参考：http://www.cnblogs.com/wupeiqi/articles/6283017.html

爬虫相关

	- 基本操作

		- 概要

			- 发送http请求	requests模块

			- 提取指定信息 	正则	Beautifulsoup模块

			- 数据持久化

		- Python的2个模块

			- requests

			- Beautifulsoup

		- Http请求相关知识

			- 请求

				- 请求头

					- cookie

				- 请求体

					- 发送的内容

			- 响应

				- 响应头

					- 浏览器读取

				- 响应体

					- 看到的内容

			- 特殊

				- cookie

				- csrf_token

				- content-type 用来指定客户端按照哪种格式进行解析

	- 性能相关

		- 进程

		- 线程

		- 协程

		- 【协程】异步非阻塞：充分利用系统资源

	- scrapy框架

		- 学习scrapy的规则

	- redis&scrapy组件：完成一个简单的分布式爬虫

内容详细

	- 基本操作	Python伪造浏览器发送请求

		pip3 install requests

		pip3 install Beautifulsoup4

		import requests

		from bs4 import BeautifulSoup

		response = requests.get("http://www.baidu.com")

		response.text  ->  网页内容

		soup = Beautifulsoup(response.text,'html.parse')

		# 从上到下第一个 <h3 class='t'> 标签

		soup.find(name='h3',attrs={'class':'t'})

		# 查找全部 <h3>标签

		soup.find_all(name='h3')

		...

	模块

		requests

			response = requests.get(url='url路径')

			# 解决乱码问题

			response.encoding = response.apparent_encoding

			GET请求：

				requests.get(url='www.baidu.com')

				data = "http GET / ...."

				requests.get(url='www.baidu.com?page=1')

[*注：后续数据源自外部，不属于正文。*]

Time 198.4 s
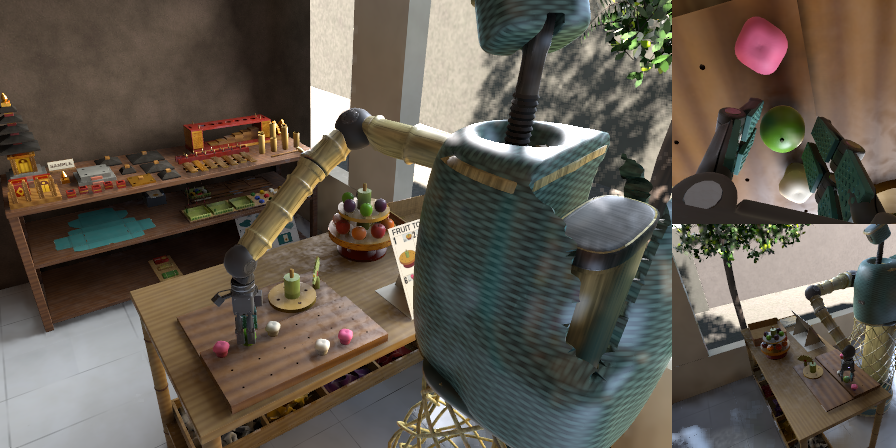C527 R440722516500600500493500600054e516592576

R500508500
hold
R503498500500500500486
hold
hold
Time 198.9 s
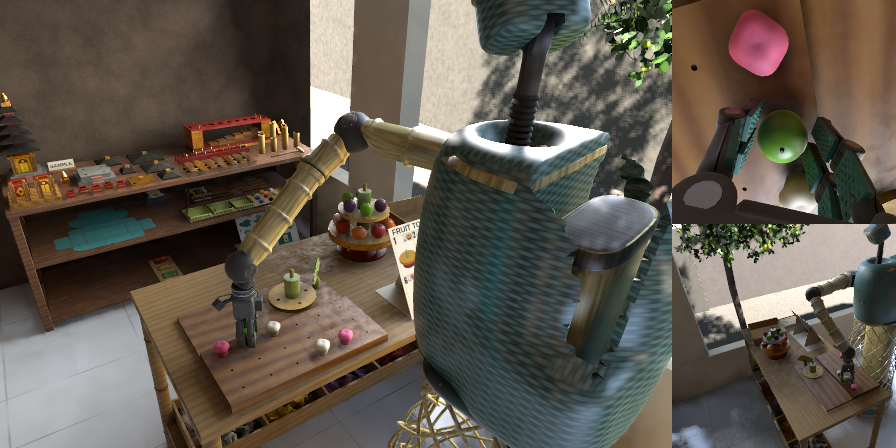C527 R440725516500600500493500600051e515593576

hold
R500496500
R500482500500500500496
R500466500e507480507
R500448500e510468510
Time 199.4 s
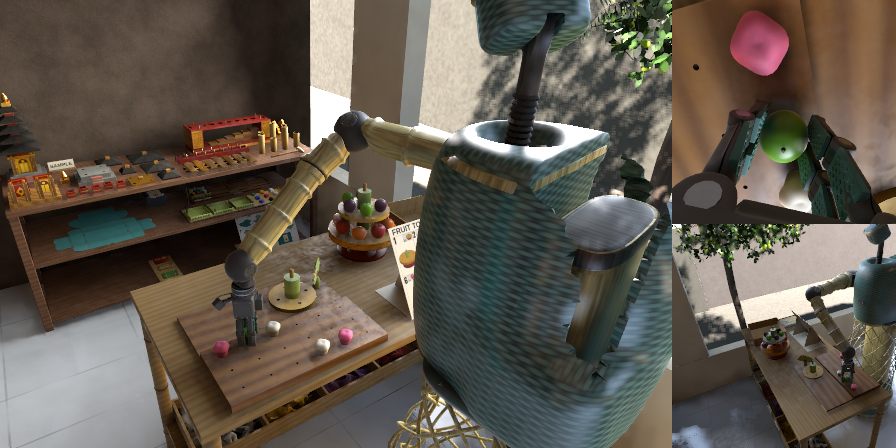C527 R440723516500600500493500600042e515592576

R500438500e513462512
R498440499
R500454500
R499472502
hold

				data = "http GET page=1 ...."

				requests.get(url='www.baidu.com',params={'page':1})

			POST请求：

				requests.post(url='www.baidu.com',data={'name':'alex','age':18}) # 默认携带请求头类型：application/x-www-form-urlencoded

				requests.post(url='www.baidu.com',json={'name':'alex','age':18}) # 默认携带请求头类型：application/json

				# POST请求既可以在请求体里传参，又可以在url里传参

				requests.post(url='www.baidu.com',params={'page':1},json={'name':'alex','age':18})

				补充：

					django里的 request.POST 里的值是django根据请求体里的数据转换过来的

						所以，如果body里的数据格式不对，那么就转换不了，导致request.POST里面没有值

					django里的 request.body 里永远有值

					django里的 request.POST 可能没有值

		BeautifulSoup

			soup = BeautifulSoup('html格式字符串','html.parser')

			tag = soup.find(name='div',attrs={...})

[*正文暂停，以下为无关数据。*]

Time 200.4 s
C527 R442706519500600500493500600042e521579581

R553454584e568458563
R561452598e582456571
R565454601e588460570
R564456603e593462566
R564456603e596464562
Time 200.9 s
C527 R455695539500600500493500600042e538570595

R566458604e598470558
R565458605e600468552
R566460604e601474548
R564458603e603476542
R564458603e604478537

			tag = soup.find_all(name='div',attrs={...})

			tag.find('h3').text

			tag.find('h3').content

			tag.find('h3').get('属性名称')

			tag.find('h3').attrs['属性名称']

服务器端不能主动给客户端发消息

但是websocket可以

- 【轮询】     	http协议，客户端轮询（每秒1次）请求服务端；一次请求，服务端收到后不管有没有新消息都立即返回

- 【长轮询】 	http协议，客户端发来请求，服务器把客户端给hang住，直到服务端收到新消息并发送给所有客户端、才断开连接；

				客户端收到消息后，再立即发请求到服务端进行下一次hang住。

				hang住，有一个超时时间，web微信超时时间是25s

				应用：web微信

- 【WebSocket】	不是http协议，建立在tcp之上

				一次连接不断开，双工通道，可以互相发送消息

				但是浏览器兼容性不太好，以后将会应用的更广泛

浏览器有同源策略

ajax发送跨域请求是接收不到结果的

http://www.cnblogs.com/wupeiqi/articles/6283017.html

#!/usr/bin/python

# -*- coding:utf-8 -*-

import requests

requests.request()

requests.get(url='xxx')

# 本质上就是：

requests.request(method='get',url='xxx')

import json

requests.post(url='xxx',data={'name':'alex','age':18}) # content_type: application/x-www-form-urlencoded

requests.post(url='xxx',data="name=alex&age=18")   # content_type: application/x-www-form-urlencoded

# 不伦不类

requests.post(url='xxx',data=json.dumps({'name':'alex','age':18}))  # content_type: application/x-www-form-urlencoded

# 利用headers参数重写 Content_type

requests.post(url='xxx',data=json.dumps({'name':'alex','age':18}),headers={'Content_type':'application/json'})  # content_type: application/x-www-form-urlencoded

requests.post(url='xxx',json={'name':'alex','age':18})  # content_type: application/json

"""

1.method

2.url

3.params

4.data

5.json

6.headers

7.cookies

8.files

9.auth

10.timeout

11.allow_redirects

12.proxies

13.stream

14.cert

=================== session,保存请求相关信息  ==================

session = requests.Session()

session.get(url='xxx')

session.post(...)

"""

"""

8.files 用作文件上传

"""

file_dict = {

    'f1': open('readme', 'rb')

}

requests.post(url='xxx',file=file_dict)

# 发送文件，定制文件名

# file_dict = {

#   'f1': ('test.txt', open('readme', 'rb'))

# }

# requests.request(method='POST',

# url='http://127.0.0.1:8000/test/',

# files=file_dict)

# 发送文件，定制文件名

# file_dict = {

#   'f1': ('test.txt', "hahsfaksfa9kasdjflaksdjf")

# }

# requests.request(method='POST',

# url='http://127.0.0.1:8000/test/',

# files=file_dict)

"""

9.auth  基本认证    路由器登录

"""

from requests.auth import HTTPBasicAuth,HTTPDigestAuth

requests.get('https://api.github.com/user',auth=HTTPBasicAuth('gypsying','password'))

"""

timeout     (连接超时，响应超时)

"""

requests.get('http://google.com',timeout=3)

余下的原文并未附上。